HPA Flapping — Cold-Start Pods Trigger 15-Second Cycles
HPA flapping occurs when scale-up has no stabilization window; cold-start pods drop CPU average, triggering rapid scale-down.
- HPA runs a control loop every 15 seconds (default) that reads metrics, computes desired replicas, and scales.
- Algorithm: desiredReplicas = ceil[currentReplicas * (currentMetricValue / targetMetricValue)]
- Supports CPU, memory, custom metrics (Prometheus), and external metrics (cloud provider queues).
- Scaling behavior is configurable via
behaviorfield: separate policies for scale-up and scale-down. - Faster polling = more responsive but higher API Server and metrics-server load.

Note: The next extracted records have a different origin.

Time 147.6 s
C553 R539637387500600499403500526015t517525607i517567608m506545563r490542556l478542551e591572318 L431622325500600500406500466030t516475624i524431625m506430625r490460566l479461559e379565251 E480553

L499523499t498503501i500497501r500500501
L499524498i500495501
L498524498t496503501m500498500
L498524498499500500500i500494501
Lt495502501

- Aggressive scale-up = risk of over-provisioning and cluster resource exhaustion.
- Conservative scale-down = cost waste but stability during traffic dips.
- Setting target CPU to 80% without understanding that CPU requests must be set on the container. Without requests, HPA has no denominator and will not function.
Imagine a burger restaurant that only opens new cash registers when the queue gets too long, and closes them when it empties out. You don't pay 10 cashiers to stand around at 6am — you scale up at noon rush and scale back down by 3pm. Kubernetes HPA is exactly that manager watching the queue (CPU, memory, or custom metrics) and telling the kitchen (your cluster) to add or remove servers automatically. You set the rules once, and it handles the rest.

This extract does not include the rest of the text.